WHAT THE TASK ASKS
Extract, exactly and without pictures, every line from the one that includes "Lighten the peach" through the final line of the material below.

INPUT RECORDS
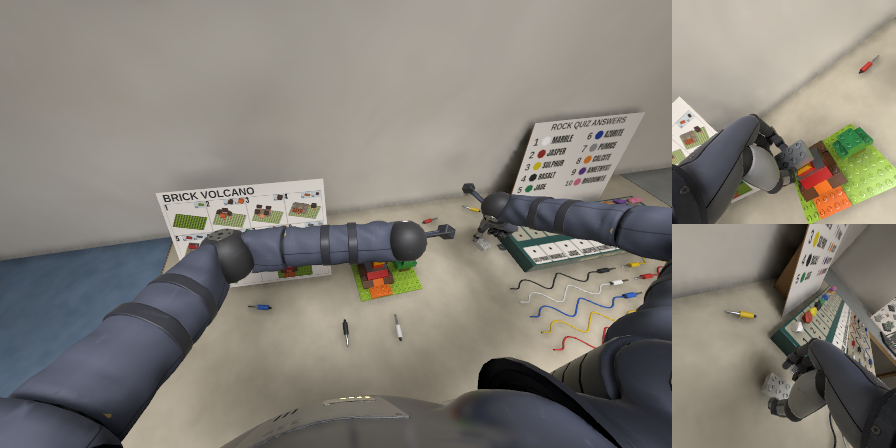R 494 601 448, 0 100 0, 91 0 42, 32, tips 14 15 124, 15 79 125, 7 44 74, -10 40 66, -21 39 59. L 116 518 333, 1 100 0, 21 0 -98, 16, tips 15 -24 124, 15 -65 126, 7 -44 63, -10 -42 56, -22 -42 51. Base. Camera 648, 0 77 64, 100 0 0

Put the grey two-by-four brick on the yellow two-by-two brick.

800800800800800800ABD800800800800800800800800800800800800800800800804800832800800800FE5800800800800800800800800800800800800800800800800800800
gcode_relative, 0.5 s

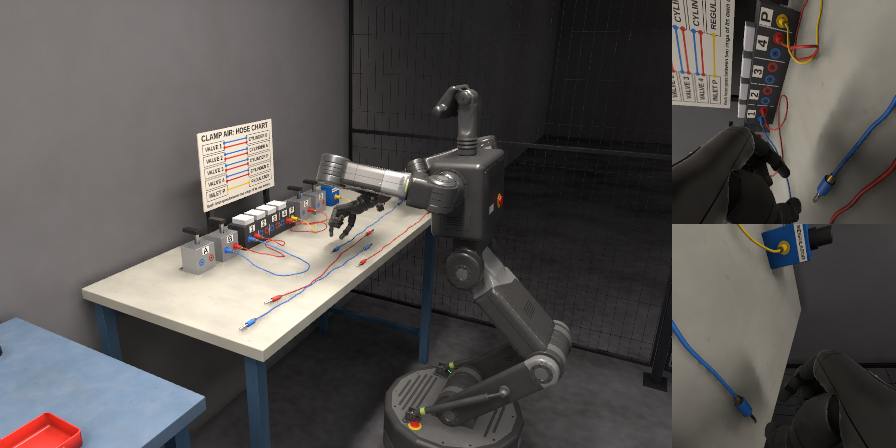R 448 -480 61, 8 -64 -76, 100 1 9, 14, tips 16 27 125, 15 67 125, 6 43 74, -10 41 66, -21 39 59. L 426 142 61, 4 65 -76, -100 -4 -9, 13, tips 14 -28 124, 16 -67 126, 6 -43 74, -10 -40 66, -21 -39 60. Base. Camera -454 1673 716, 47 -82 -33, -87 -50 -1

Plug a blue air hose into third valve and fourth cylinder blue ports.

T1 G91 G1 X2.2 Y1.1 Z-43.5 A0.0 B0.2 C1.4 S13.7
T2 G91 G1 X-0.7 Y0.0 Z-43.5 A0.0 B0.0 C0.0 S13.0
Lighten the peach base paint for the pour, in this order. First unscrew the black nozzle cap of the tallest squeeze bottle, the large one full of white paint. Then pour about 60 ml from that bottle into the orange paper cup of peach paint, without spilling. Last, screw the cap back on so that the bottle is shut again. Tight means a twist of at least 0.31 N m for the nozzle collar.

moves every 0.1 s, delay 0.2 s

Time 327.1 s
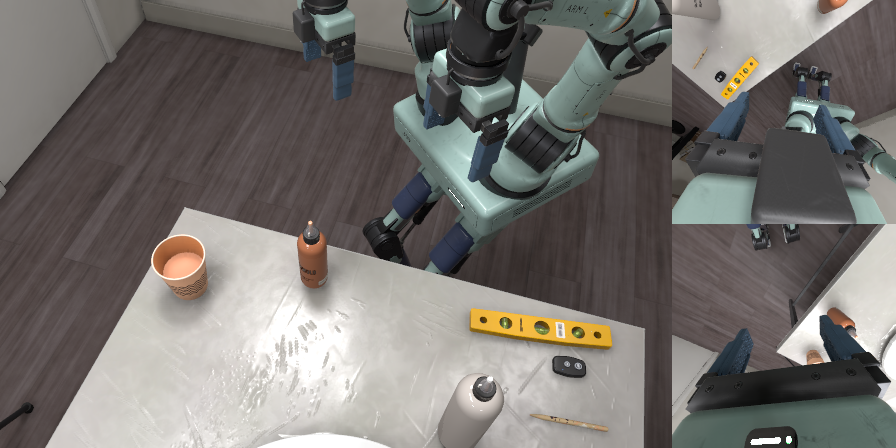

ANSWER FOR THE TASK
Lighten the peach base paint for the pour, in this order. First unscrew the black nozzle cap of the tallest squeeze bottle, the large one full of white paint. Then pour about 60 ml from that bottle into the orange paper cup of peach paint, without spilling. Last, screw the cap back on so that the bottle is shut again. Tight means a twist of at least 0.31 N m for the nozzle collar.

moves every 0.1 s, delay 0.2 s

Time 327.1 s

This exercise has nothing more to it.